This custom is forgotten, but still practiced in the area around the borders of Mazuria and Masovia. In Germany, people hold Easter egg races. For Roman Catholics, Easter Monday is a Holy Day of Obligation in Germany. In the United States, Easter Monday is not a federal holiday, is not observed. So, the day remains informally observed in some areas such as the state of North Dakota, some cities in New York and Indiana. Easter Monday was a public holiday in North Carolina from 1935 to 1987. Texas and Maryland schools have two holidays on Good Friday and Easter Monday. In some states and districts, public schools and universities are closed on Easter Monday part of spring break. Traditionally Polish areas of the country such as Chicago, more Cleveland, observe Easter Monday as Dyngus Day. Dyngus Day celebrations are popular in Buffalo, New York. Another important custom is the White House Easter egg roll; the world's largest organized Dyngus Day celebration occurs in New York. In Buffalo's eastern suburbs and the city's Historic Polonia District, Dyngus Day is celebrated with a high level of enthusiasm.

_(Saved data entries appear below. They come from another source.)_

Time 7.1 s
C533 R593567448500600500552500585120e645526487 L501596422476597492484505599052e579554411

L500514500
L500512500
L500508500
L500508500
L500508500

Although Dyngus Day was celebrated in traditional Polish neighborhoods of Buffalo dating back to the 1870s, modern Dyngus Day in Buffalo had its start with the Chopin Singing Society. Judge Ann T. Mikoll and her late husband Theodore V. Mikoll held the first party at the Society's clubrooms in the Buffalo Central Terminal; the Society left the East Side in the 1980s and moved to new clubrooms in nearby Cheektowaga, where the festival attracted a new generation of revelers. In recent years, the focus of Buffalo's Dyngus Day celebration has returned to the Historic Polonia District in the form of large parties at the Buffalo Central Terminal, St. Stanislaus - Bishop & Martyr Church, the Adam Mickiewicz Library and Dramatic Circle, at many family-owned Polish taverns; the World's First Dingus Day Parade, inaugurated in 2006, makes its way through the Polonia District from the Broadway Market to Buffalo Central Terminal. In 2008, the parade attracted more than 25,000 people. In 2012, it was reported
Eastertide or Paschaltide is a festal season in the liturgical year of Christianity that focuses on celebrating the Resurrection of Jesus Christ. It begins on Easter Sunday, which initiates Easter Week in Western Christianity, Bright Week in Eastern Christianity. There are several Eastertide customs across the Christian world, including sunrise services, exclaiming the Paschal greeting, clipping the church, decorating Easter eggs, a symbol of the empty tomb; the Easter lily, a symbol of the resurrection, traditionally decorates the chancel area of churches throughout Eastertide. Other Eastertide customs include egg hunting, eating special Easter foods and watching Easter parades. Eastertide is the period of fifty days from Easter Sunday to Pentecost Sunday, it is celebrated as a single joyful feast, indeed as the "great Lord's Day". Each Sunday of the season is treated as a Sunday of Easter, after the Sunday of the Resurrection, they are named Second Sunday of Easter, Third Sunday of Easter, etc. up to the Seventh Sunday of Easter, while the whole fifty-day period concludes with Pentecost Sunday.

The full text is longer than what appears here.